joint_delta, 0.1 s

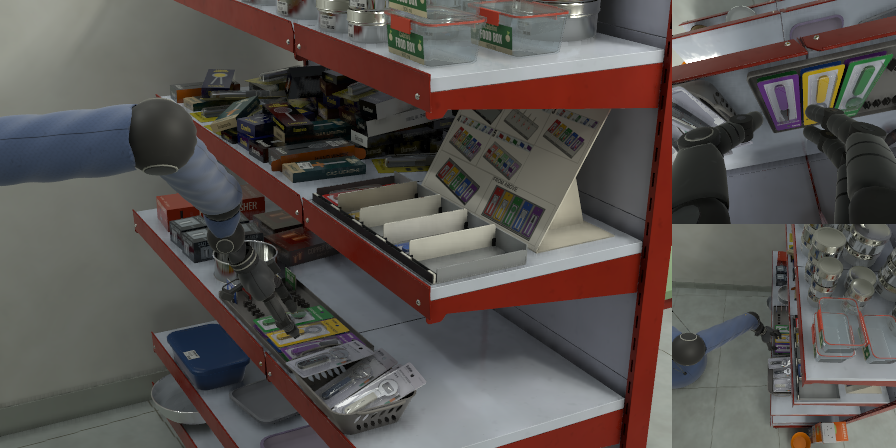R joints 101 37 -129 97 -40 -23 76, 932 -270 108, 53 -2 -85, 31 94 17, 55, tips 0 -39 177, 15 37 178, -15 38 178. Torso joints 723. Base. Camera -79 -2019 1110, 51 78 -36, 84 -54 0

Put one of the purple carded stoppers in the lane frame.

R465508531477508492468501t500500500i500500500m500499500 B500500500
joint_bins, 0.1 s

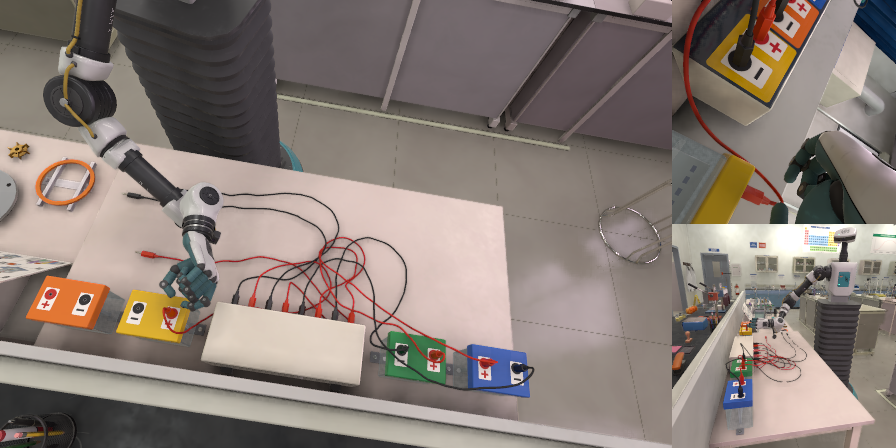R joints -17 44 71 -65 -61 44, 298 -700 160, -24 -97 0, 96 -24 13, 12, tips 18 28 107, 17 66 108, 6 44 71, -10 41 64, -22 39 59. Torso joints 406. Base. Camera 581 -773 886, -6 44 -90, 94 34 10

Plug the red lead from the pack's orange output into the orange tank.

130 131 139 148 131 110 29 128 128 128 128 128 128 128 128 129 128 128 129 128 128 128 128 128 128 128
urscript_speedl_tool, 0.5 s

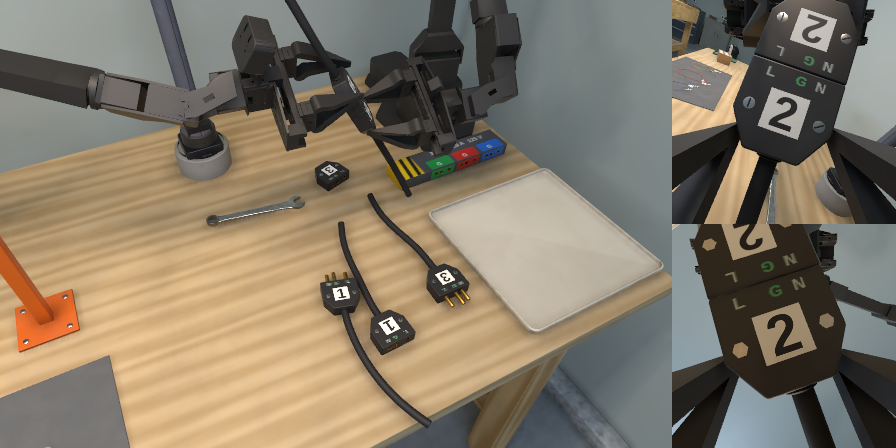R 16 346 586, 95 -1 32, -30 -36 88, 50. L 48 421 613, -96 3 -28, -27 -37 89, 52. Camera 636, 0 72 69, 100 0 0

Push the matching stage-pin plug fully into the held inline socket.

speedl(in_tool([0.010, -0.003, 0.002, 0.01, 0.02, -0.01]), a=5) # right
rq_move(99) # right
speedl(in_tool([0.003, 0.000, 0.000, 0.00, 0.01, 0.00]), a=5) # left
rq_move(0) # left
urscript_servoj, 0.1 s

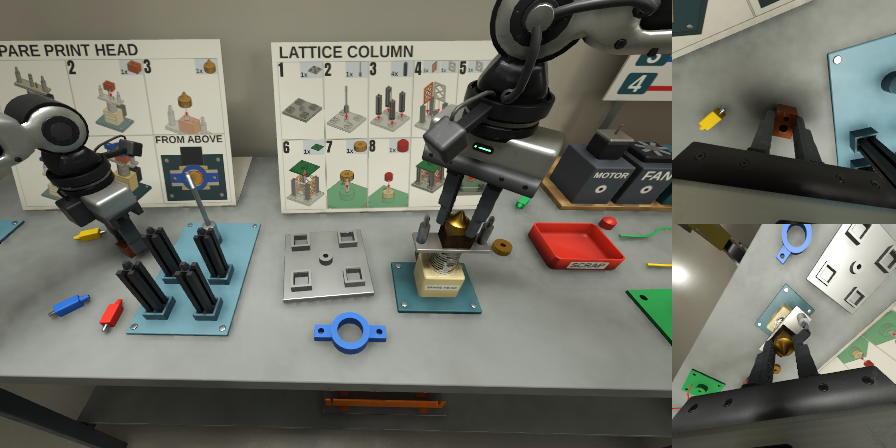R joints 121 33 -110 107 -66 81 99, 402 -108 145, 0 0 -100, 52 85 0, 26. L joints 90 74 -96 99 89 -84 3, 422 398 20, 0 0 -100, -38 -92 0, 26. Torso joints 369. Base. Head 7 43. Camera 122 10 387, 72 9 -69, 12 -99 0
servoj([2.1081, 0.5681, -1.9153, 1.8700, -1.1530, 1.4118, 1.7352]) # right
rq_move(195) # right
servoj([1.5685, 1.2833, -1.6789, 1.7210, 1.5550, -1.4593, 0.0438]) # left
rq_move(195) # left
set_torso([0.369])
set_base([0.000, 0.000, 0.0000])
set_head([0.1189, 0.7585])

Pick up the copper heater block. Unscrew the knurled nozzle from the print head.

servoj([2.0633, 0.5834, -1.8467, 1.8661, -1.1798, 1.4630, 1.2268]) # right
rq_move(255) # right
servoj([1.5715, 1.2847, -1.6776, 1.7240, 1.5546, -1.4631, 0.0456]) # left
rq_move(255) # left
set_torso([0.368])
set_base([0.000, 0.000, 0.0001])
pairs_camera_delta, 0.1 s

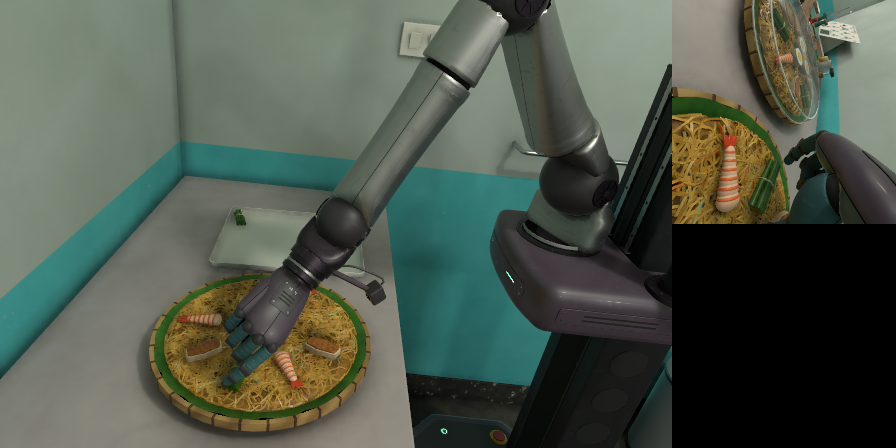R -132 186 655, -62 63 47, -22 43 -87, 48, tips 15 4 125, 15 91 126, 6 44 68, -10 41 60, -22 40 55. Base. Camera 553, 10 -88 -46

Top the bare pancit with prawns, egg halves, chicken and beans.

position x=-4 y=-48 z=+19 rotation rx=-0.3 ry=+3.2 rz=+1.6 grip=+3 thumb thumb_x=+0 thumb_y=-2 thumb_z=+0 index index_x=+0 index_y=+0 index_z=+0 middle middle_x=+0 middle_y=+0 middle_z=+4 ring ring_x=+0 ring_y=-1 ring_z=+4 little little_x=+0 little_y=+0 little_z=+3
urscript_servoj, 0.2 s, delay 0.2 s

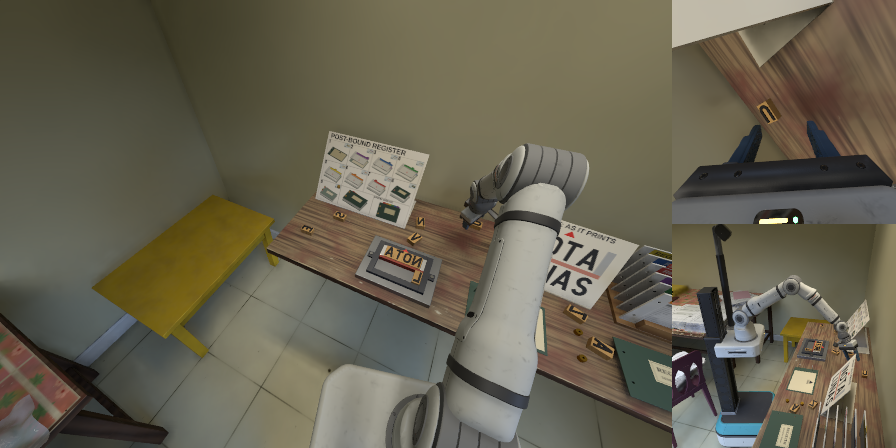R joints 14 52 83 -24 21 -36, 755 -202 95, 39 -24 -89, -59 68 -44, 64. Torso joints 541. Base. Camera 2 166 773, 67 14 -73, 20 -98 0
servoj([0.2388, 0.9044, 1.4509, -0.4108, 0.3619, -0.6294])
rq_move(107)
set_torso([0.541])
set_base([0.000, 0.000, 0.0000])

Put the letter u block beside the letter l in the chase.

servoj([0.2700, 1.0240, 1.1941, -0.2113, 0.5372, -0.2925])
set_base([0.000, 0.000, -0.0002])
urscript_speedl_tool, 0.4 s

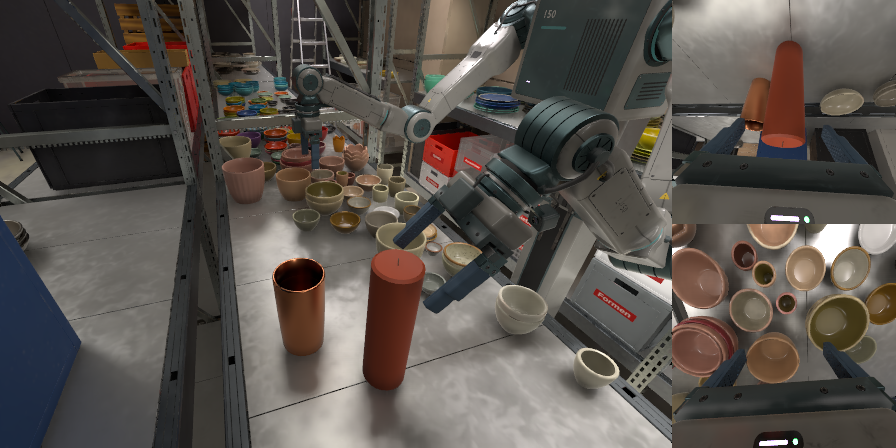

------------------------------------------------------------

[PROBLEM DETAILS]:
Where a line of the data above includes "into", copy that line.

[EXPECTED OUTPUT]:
Plug the red lead from the pack's orange output into the orange tank.
Push the matching stage-pin plug fully into the held inline socket.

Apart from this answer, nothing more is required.